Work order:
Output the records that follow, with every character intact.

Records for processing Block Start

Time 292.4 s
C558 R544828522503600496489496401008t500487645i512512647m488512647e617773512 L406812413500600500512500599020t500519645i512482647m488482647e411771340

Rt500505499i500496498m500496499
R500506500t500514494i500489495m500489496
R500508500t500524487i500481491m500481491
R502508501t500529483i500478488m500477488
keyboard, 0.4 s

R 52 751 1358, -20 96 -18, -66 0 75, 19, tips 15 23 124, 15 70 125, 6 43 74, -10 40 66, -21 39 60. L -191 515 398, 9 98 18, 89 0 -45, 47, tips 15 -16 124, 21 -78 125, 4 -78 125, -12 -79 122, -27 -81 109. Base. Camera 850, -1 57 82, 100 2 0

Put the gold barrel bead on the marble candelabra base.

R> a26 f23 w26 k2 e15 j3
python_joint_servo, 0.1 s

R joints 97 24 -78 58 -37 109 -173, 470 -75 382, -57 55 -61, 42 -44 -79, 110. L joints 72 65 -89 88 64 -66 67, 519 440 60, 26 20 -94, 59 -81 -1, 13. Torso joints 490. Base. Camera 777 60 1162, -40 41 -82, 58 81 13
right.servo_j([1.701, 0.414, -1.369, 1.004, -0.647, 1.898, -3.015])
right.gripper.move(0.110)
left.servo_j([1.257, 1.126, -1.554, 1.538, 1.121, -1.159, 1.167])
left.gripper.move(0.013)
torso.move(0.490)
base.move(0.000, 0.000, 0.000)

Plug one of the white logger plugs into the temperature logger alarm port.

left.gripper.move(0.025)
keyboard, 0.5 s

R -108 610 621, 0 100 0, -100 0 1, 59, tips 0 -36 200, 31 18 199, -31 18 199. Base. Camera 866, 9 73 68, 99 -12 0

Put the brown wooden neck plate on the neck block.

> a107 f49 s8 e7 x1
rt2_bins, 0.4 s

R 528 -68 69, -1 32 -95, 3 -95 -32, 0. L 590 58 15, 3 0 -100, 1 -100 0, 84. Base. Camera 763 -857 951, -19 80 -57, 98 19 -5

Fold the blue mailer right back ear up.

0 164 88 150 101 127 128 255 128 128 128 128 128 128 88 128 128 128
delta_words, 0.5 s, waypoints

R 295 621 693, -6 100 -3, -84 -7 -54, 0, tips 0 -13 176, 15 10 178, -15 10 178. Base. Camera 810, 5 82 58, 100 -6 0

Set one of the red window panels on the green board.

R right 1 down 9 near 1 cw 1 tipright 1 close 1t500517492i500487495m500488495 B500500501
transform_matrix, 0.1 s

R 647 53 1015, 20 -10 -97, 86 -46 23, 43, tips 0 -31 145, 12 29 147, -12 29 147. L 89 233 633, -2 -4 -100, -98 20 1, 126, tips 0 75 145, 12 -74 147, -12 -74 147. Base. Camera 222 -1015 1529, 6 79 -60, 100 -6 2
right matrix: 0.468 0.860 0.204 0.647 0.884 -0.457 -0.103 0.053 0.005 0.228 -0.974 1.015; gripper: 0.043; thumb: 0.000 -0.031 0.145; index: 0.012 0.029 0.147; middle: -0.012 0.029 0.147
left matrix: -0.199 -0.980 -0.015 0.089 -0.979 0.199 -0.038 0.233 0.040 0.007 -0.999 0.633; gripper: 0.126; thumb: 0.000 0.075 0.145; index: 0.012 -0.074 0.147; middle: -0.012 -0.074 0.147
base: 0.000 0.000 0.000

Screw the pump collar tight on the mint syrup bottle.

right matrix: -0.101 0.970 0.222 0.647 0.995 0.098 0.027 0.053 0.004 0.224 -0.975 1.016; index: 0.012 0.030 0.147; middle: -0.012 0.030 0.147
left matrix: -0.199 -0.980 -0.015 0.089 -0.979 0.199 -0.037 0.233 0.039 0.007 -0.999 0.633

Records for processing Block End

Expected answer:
Time 292.4 s
C558 R544828522503600496489496401008t500487645i512512647m488512647e617773512 L406812413500600500512500599020t500519645i512482647m488482647e411771340

Rt500505499i500496498m500496499
R500506500t500514494i500489495m500489496
R500508500t500524487i500481491m500481491
R502508501t500529483i500478488m500477488
keyboard, 0.4 s

R 52 751 1358, -20 96 -18, -66 0 75, 19, tips 15 23 124, 15 70 125, 6 43 74, -10 40 66, -21 39 60. L -191 515 398, 9 98 18, 89 0 -45, 47, tips 15 -16 124, 21 -78 125, 4 -78 125, -12 -79 122, -27 -81 109. Base. Camera 850, -1 57 82, 100 2 0

Put the gold barrel bead on the marble candelabra base.

R> a26 f23 w26 k2 e15 j3
python_joint_servo, 0.1 s

R joints 97 24 -78 58 -37 109 -173, 470 -75 382, -57 55 -61, 42 -44 -79, 110. L joints 72 65 -89 88 64 -66 67, 519 440 60, 26 20 -94, 59 -81 -1, 13. Torso joints 490. Base. Camera 777 60 1162, -40 41 -82, 58 81 13
right.servo_j([1.701, 0.414, -1.369, 1.004, -0.647, 1.898, -3.015])
right.gripper.move(0.110)
left.servo_j([1.257, 1.126, -1.554, 1.538, 1.121, -1.159, 1.167])
left.gripper.move(0.013)
torso.move(0.490)
base.move(0.000, 0.000, 0.000)

Plug one of the white logger plugs into the temperature logger alarm port.

left.gripper.move(0.025)
keyboard, 0.5 s

R -108 610 621, 0 100 0, -100 0 1, 59, tips 0 -36 200, 31 18 199, -31 18 199. Base. Camera 866, 9 73 68, 99 -12 0

Put the brown wooden neck plate on the neck block.

> a107 f49 s8 e7 x1
rt2_bins, 0.4 s

R 528 -68 69, -1 32 -95, 3 -95 -32, 0. L 590 58 15, 3 0 -100, 1 -100 0, 84. Base. Camera 763 -857 951, -19 80 -57, 98 19 -5

Fold the blue mailer right back ear up.

0 164 88 150 101 127 128 255 128 128 128 128 128 128 88 128 128 128
delta_words, 0.5 s, waypoints

R 295 621 693, -6 100 -3, -84 -7 -54, 0, tips 0 -13 176, 15 10 178, -15 10 178. Base. Camera 810, 5 82 58, 100 -6 0

Set one of the red window panels on the green board.

R right 1 down 9 near 1 cw 1 tipright 1 close 1t500517492i500487495m500488495 B500500501
transform_matrix, 0.1 s

R 647 53 1015, 20 -10 -97, 86 -46 23, 43, tips 0 -31 145, 12 29 147, -12 29 147. L 89 233 633, -2 -4 -100, -98 20 1, 126, tips 0 75 145, 12 -74 147, -12 -74 147. Base. Camera 222 -1015 1529, 6 79 -60, 100 -6 2
right matrix: 0.468 0.860 0.204 0.647 0.884 -0.457 -0.103 0.053 0.005 0.228 -0.974 1.015; gripper: 0.043; thumb: 0.000 -0.031 0.145; index: 0.012 0.029 0.147; middle: -0.012 0.029 0.147
left matrix: -0.199 -0.980 -0.015 0.089 -0.979 0.199 -0.038 0.233 0.040 0.007 -0.999 0.633; gripper: 0.126; thumb: 0.000 0.075 0.145; index: 0.012 -0.074 0.147; middle: -0.012 -0.074 0.147
base: 0.000 0.000 0.000

Screw the pump collar tight on the mint syrup bottle.

right matrix: -0.101 0.970 0.222 0.647 0.995 0.098 0.027 0.053 0.004 0.224 -0.975 1.016; index: 0.012 0.030 0.147; middle: -0.012 0.030 0.147
left matrix: -0.199 -0.980 -0.015 0.089 -0.979 0.199 -0.037 0.233 0.039 0.007 -0.999 0.633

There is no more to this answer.